Já não se criam mais homens de barro, apesar de continuarmos nos esfarelando. É aceito que hoje somos compostos por água e ansiedade. De barro só os tijolos, com que se ergueram os muros de nossas casas e prisões. A ansiedade só cresce.

Na primeira vez em que fui visitar o Jaime na clínica ficamos em silêncio por quase uma hora, quinze anos de amizade nos poupam de certos diálogos dispendiosos. No momento de ir embora ouvi com clareza o que seus olhos me diziam, não podia abandoná-lo, e não o fiz. Na semana seguinte houve a necessidade de falar, de abraçar, de chorar; é difícil permanecer impassível quando seu colega de quarto é internado após tentar serrar os pulsos com um serrote, dessa vez era isso que seus olhos e braços me diziam. Os suicidas estão à procura de sua própria justiça, na qual a morte é a sentença final. O Jaime não era um suicida, ao menos não nos moldes convencionais, já que tomar uma garrafa de destilado por dia vinha se mostrando uma técnica efetiva para findar com sua vida. Seus sorrisos tornaram-se raros, pequenas ilhas de alívio no caos murado da instituição; os espaços cada vez menores, a alma tumultuada, a mente entulhada. Não sei o que tive mais medo de ver, se um surto ou a depressão profunda, um conforto mórbido me tomava ao vê-lo flutuar entre ambas hipóteses. Foi na décima terceira semana que decidimos que algo precisava ser feito.

Nunca concordei com essa internação, entendo-a, não é fácil para família alguma ter alguém fora de controle, mas não posso compactuar com isso. Lá fora o Jaime era a materialização da beleza na desordem, um furacão que arrasa um campo de rosas para se encher de cor, aqui ele não passa de um sopro, incapaz de espalhar as pétalas de um dente de leão. Onde esse ímpeto se perdeu? Na abstenção do álcool ou da vontade própria? Troquei minhas mágoas pela vergonha depois de descobrir o motivo de não ter sido ouvido em algumas visitas; certo dia trocaram o Jaime de quarto, sem consentimento algum ele foi amarrado em sua cama e transferido para outro cômodo, frio e com janelas menores. A crise de identidade se apossou dele, não se sentia mais um homem, era agora objeto. Não tinha mais nome, por isso não atendia quando o chamavam, tornou-se coisa, dessas que trocamos de lugar por mero paisagismo e descartamos quando causam problemas. Definitivamente, não existe amor sem empatia.

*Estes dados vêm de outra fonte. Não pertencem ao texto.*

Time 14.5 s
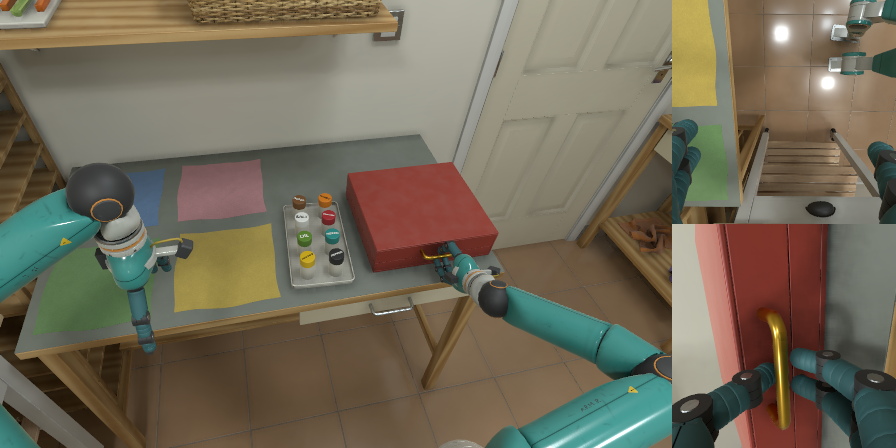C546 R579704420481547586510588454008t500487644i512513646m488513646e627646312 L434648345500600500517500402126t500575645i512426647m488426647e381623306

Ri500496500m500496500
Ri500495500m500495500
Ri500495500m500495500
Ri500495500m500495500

Uma hóstia podre e carcomida pelos vermes ainda é o corpo de cristo? Era a pergunta que me fazia todos os dias em que tinha que encarar um Jesus deteriorado na sala de espera da clínica. Dois mil anos com os pulsos pregados, quanto tempo mais era possível aguentar esse tipo de tortura? Na décima quarta semana cumpri com o combinado, depois que o Jaime voltou a ser alguém, a gente mergulhou num saudosismo afável, de quando éramos quem queríamos ser: bêbados que culpavam o álcool pelas próprias frustrações artísticas.

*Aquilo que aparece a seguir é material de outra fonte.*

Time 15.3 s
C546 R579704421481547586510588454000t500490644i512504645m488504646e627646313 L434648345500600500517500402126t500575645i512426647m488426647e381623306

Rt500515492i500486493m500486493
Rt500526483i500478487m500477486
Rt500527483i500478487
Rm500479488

Pouco dormi na semana que antecedeu esse dia, nos momentos em que o cansaço venceu a angústia sonhei com prédios ruindo, maldito sonho que não me abandona. Deixei o carro embaixo da figueira de sempre, há quem diga que ela é a árvore da vida, também dizem que foi onde se deu o enforcamento de Judas Iscariotes. Minhas mãos suam, agora seria incapaz de dar um nó em qualquer corda. Como já me é habitual, encaro Jesus, com todas as minhas dúvidas.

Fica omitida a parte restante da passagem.